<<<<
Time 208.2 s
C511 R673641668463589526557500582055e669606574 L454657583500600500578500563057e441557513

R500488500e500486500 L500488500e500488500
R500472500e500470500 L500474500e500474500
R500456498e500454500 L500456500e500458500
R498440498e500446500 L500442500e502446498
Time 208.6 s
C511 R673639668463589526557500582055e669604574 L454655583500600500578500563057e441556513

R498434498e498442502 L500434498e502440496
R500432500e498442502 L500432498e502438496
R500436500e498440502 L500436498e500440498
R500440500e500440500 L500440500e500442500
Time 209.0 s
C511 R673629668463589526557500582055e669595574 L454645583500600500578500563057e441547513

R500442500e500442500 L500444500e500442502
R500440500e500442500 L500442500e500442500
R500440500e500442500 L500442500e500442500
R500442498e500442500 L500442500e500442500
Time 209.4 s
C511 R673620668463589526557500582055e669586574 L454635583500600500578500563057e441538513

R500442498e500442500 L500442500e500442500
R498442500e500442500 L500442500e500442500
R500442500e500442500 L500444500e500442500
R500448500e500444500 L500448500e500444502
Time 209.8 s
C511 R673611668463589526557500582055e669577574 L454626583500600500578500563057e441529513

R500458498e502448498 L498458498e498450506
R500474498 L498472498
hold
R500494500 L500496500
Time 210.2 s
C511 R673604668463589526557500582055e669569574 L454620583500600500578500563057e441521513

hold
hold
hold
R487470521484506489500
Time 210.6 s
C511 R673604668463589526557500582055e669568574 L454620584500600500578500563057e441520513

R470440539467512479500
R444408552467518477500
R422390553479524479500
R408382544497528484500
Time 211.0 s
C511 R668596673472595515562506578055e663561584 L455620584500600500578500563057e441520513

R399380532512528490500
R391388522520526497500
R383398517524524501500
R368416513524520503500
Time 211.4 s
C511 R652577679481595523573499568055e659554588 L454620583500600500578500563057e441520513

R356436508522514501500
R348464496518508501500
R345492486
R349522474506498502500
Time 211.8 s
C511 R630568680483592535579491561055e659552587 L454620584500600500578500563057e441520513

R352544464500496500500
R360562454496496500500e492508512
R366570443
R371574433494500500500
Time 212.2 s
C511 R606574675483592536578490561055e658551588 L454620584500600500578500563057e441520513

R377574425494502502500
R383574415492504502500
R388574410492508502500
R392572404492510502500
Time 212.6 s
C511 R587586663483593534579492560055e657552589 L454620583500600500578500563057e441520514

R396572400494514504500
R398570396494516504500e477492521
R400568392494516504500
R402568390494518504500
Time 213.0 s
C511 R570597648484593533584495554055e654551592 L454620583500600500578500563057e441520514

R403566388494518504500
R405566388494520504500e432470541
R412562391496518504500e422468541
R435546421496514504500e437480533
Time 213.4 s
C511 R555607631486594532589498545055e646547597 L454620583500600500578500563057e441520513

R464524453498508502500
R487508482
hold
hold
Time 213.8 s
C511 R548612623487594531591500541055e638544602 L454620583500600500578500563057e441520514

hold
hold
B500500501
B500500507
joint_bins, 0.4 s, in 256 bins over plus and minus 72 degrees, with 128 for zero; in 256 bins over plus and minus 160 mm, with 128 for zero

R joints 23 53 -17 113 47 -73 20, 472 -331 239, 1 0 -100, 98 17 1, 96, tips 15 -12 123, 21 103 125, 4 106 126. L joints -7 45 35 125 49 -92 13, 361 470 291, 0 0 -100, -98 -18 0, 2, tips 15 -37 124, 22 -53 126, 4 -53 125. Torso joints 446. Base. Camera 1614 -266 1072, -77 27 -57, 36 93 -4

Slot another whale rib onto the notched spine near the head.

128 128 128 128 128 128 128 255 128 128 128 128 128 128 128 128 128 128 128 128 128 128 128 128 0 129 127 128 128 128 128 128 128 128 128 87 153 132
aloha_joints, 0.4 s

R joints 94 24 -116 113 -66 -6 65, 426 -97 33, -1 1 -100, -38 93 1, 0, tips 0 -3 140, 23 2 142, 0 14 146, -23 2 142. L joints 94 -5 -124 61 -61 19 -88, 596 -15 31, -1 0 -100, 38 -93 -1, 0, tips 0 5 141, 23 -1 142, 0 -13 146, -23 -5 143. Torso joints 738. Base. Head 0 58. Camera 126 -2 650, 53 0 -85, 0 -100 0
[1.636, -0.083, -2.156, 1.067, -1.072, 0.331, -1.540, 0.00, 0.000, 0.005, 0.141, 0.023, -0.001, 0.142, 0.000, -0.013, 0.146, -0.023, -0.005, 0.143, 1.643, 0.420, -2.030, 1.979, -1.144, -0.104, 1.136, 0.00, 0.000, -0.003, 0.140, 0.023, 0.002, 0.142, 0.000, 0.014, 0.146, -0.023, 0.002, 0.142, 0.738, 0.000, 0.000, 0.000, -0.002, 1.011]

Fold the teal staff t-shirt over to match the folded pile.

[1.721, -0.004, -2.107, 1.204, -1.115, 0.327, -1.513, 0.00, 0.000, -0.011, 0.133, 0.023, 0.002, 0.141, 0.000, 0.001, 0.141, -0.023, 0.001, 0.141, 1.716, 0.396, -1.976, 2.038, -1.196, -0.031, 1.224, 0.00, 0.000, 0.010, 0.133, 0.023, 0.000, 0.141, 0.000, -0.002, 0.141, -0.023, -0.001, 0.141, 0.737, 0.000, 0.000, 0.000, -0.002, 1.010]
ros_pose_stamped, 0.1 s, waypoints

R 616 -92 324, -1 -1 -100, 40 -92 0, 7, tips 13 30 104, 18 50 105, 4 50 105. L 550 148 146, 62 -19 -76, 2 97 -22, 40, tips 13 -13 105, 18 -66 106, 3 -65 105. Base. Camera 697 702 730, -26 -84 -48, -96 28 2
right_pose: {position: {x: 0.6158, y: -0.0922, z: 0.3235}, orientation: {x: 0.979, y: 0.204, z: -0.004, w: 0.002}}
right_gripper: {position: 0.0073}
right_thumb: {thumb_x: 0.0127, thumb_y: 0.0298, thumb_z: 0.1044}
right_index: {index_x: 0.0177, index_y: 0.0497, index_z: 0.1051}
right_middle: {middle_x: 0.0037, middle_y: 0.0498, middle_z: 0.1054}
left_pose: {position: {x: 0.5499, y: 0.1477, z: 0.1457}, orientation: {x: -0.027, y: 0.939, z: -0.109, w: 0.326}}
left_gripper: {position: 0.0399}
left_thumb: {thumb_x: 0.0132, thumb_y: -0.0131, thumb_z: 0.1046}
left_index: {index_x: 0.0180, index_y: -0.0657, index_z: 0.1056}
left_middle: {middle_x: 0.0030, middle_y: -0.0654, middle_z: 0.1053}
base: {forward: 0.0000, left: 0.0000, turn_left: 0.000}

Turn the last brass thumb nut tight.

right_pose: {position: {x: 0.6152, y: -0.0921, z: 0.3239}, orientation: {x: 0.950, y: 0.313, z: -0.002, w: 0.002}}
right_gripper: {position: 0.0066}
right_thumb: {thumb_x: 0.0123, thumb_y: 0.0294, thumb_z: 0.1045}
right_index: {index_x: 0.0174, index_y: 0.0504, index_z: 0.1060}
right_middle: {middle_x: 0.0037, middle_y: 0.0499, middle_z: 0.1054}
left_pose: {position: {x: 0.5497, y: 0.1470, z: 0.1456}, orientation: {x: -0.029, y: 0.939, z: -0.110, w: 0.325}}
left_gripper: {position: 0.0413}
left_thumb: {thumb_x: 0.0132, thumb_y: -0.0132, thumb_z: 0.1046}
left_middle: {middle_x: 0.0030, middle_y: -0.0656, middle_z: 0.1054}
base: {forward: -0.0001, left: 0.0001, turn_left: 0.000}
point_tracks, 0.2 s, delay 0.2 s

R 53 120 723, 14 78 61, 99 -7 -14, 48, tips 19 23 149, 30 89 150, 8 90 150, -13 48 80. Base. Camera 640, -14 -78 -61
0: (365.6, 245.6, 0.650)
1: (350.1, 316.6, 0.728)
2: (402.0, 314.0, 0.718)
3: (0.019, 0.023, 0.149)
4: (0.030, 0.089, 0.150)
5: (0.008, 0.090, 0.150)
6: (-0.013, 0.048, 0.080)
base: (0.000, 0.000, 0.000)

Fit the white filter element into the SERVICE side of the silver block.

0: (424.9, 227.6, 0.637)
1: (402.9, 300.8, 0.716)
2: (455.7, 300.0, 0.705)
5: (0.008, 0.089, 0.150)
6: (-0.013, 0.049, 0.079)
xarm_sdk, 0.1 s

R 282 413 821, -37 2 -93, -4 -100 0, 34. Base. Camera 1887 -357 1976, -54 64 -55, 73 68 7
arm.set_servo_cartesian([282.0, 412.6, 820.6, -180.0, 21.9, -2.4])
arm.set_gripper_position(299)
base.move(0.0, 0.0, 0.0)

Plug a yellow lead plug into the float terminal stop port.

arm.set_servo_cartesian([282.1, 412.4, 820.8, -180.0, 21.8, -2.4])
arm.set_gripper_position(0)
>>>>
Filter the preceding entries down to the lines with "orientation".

right_pose: {position: {x: 0.6158, y: -0.0922, z: 0.3235}, orientation: {x: 0.979, y: 0.204, z: -0.004, w: 0.002}}
left_pose: {position: {x: 0.5499, y: 0.1477, z: 0.1457}, orientation: {x: -0.027, y: 0.939, z: -0.109, w: 0.326}}
right_pose: {position: {x: 0.6152, y: -0.0921, z: 0.3239}, orientation: {x: 0.950, y: 0.313, z: -0.002, w: 0.002}}
left_pose: {position: {x: 0.5497, y: 0.1470, z: 0.1456}, orientation: {x: -0.029, y: 0.939, z: -0.110, w: 0.325}}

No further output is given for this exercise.